I coreografi, i ballerini e noi.

Due appuntamenti per introdurre il grande pubblico nel mondo dei coreografi e dei protagonisti della stagione di balletto 2018-19. Gli incontri propongono un approccio informale ai balletti, attraverso brevi ritratti monografici, proiezioni video ed estratti di danze con i Coreografi Ospiti e i Primi Ballerini del Teatro dell’Opera di Roma. Il progetto invita i partecipanti a confrontarsi con la gestualità e la pantomima delle opere coreografiche analizzate.

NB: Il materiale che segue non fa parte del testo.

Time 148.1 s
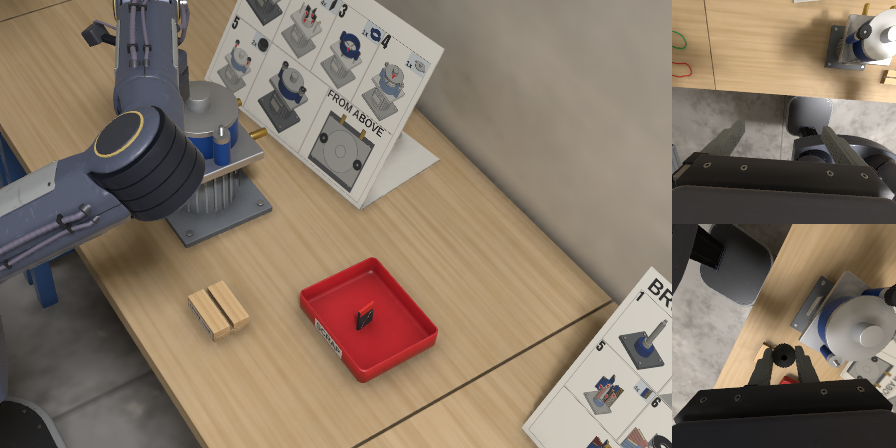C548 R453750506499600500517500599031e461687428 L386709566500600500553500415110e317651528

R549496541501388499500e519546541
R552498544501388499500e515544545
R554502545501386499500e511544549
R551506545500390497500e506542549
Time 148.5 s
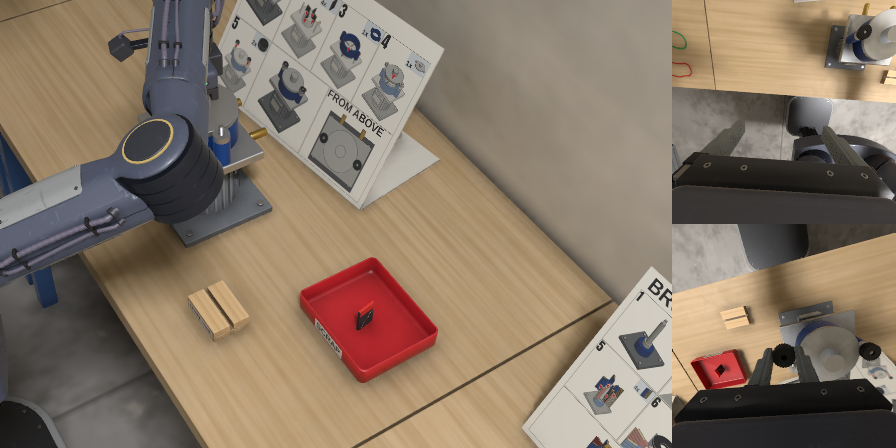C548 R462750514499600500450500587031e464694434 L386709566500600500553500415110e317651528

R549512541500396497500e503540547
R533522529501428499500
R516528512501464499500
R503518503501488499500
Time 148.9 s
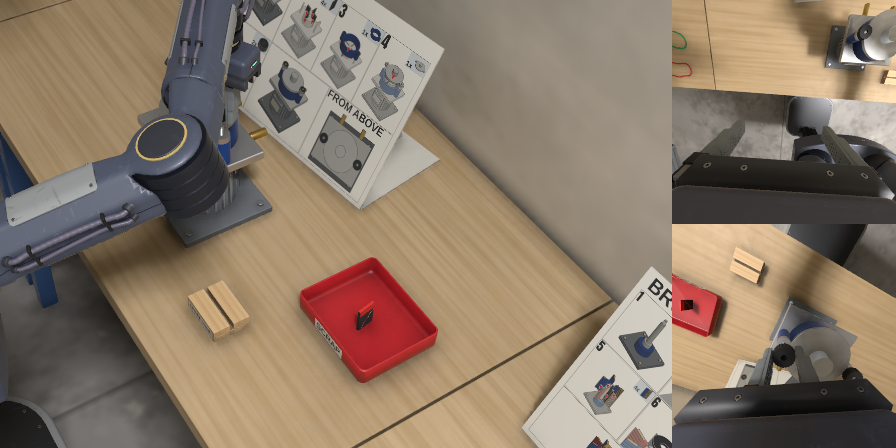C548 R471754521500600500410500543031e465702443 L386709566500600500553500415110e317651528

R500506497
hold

Fabbrica” Young Artist Program.

Continuerà nella stagione 2018-19 anche l’attività di “Fabbrica” Young Artist Program che ha permesso agli artisti prescelti di collaborare già a molte produzioni del Teatro e di vivere “dall’interno” il modo in cui si mette in scena un melodramma. I giovani talenti inseriti nel progetto hanno modo di perfezionarsi sotto la guida dei vari artisti che realizzano gli spettacoli della stagione e anche di mettersi alla prova in lavori autonomi.

L’Opera per i giovani.

Se in generale è stato rilevato nelle scorse stagioni un aumento del numero di spettatori, è stata di particolare soddisfazione la presenza nutrita di giovani (e anche giovanissimi!) nel nostro Teatro. A loro abbiamo dedicato due particolari iniziative che proseguiranno nella prossima stagione. Con lo slogan “Vietato ai maggiori di 26 anni”, alle prove generali potranno accedere coloro che non hanno ancora compiuto i 26 anni pagando solo 15 euro. Inoltre con l’iniziativa “Last minute” per alcune serate (a discrezione della Direzione) è prevista la riduzione del 25% sul prezzo dei biglietti in vendita, a partire da un’ora prima dell’inizio dello spettacolo.

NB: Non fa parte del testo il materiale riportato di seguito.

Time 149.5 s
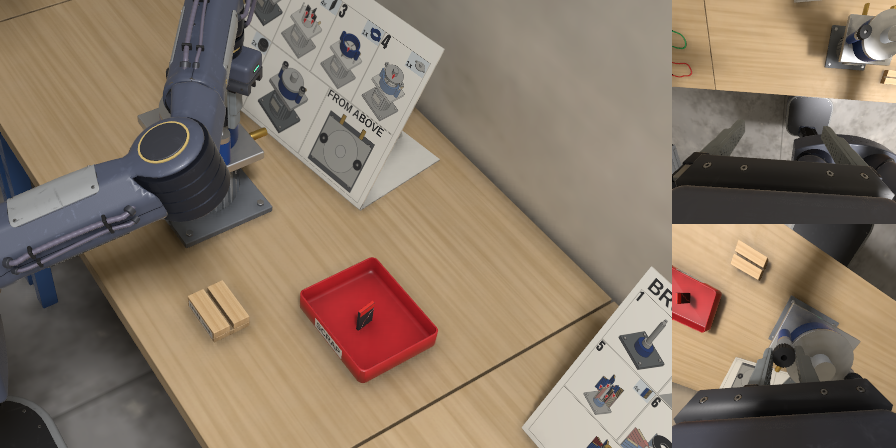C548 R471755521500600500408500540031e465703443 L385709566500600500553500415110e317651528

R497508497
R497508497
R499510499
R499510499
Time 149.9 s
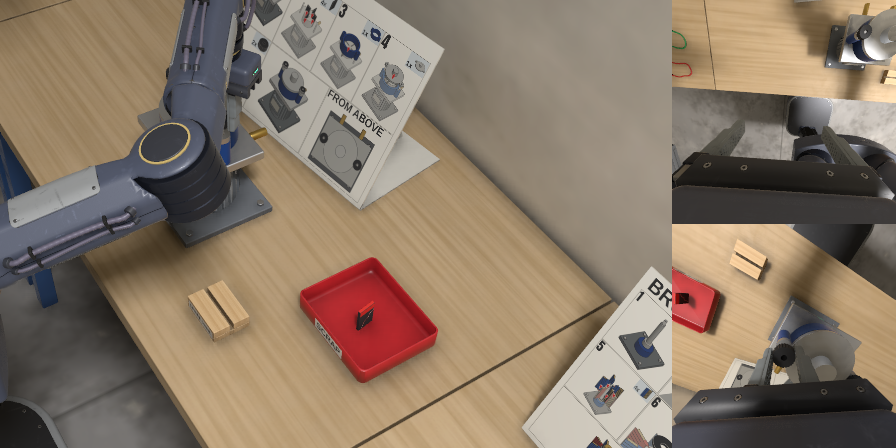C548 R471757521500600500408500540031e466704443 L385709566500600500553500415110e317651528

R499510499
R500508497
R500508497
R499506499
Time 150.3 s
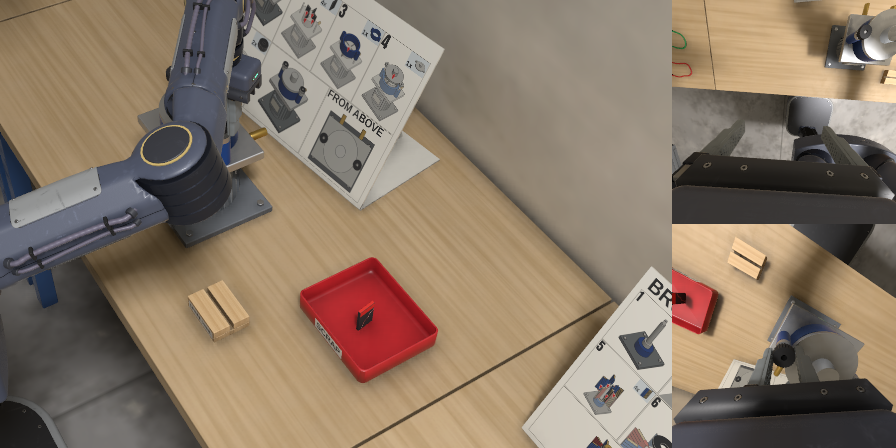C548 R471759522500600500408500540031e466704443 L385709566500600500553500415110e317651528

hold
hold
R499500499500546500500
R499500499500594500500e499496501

Non mancherà neanche il prossimo anno l’attenzione per i giovanissimi: a loro è dedicata la Scuola di Canto Corale del Teatro dell’Opera. Anche questa un’iniziativa non secondaria del Teatro, rivolta alla formazione musicale che intendiamo proseguire.

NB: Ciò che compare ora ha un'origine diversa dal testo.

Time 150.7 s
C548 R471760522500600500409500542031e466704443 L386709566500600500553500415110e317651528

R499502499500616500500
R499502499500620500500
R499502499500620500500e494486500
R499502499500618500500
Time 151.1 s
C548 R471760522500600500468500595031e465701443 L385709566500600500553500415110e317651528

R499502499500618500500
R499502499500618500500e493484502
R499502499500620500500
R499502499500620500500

La Scuola di Danza del Teatro dell’Opera di Roma e i suoi giovani talenti sono anch’essi al centro delle nostre attenzioni. Oltre ai consueti appuntamenti annuali con la Lezione Aperta e il Saggio Spettacolo di fine anno, gli allievi partecipano ad alcuni balletti in programma nella Stagione 2018-19. La Scuola per la sua finalità è da sempre impegnata, attraverso una mirata selezione, a preparare bambini, adolescenti e giovani che intendono avviarsi alla professione del danzatore, con ammissioni annue di bambini provenienti da ogni parte d’Italia e non solo.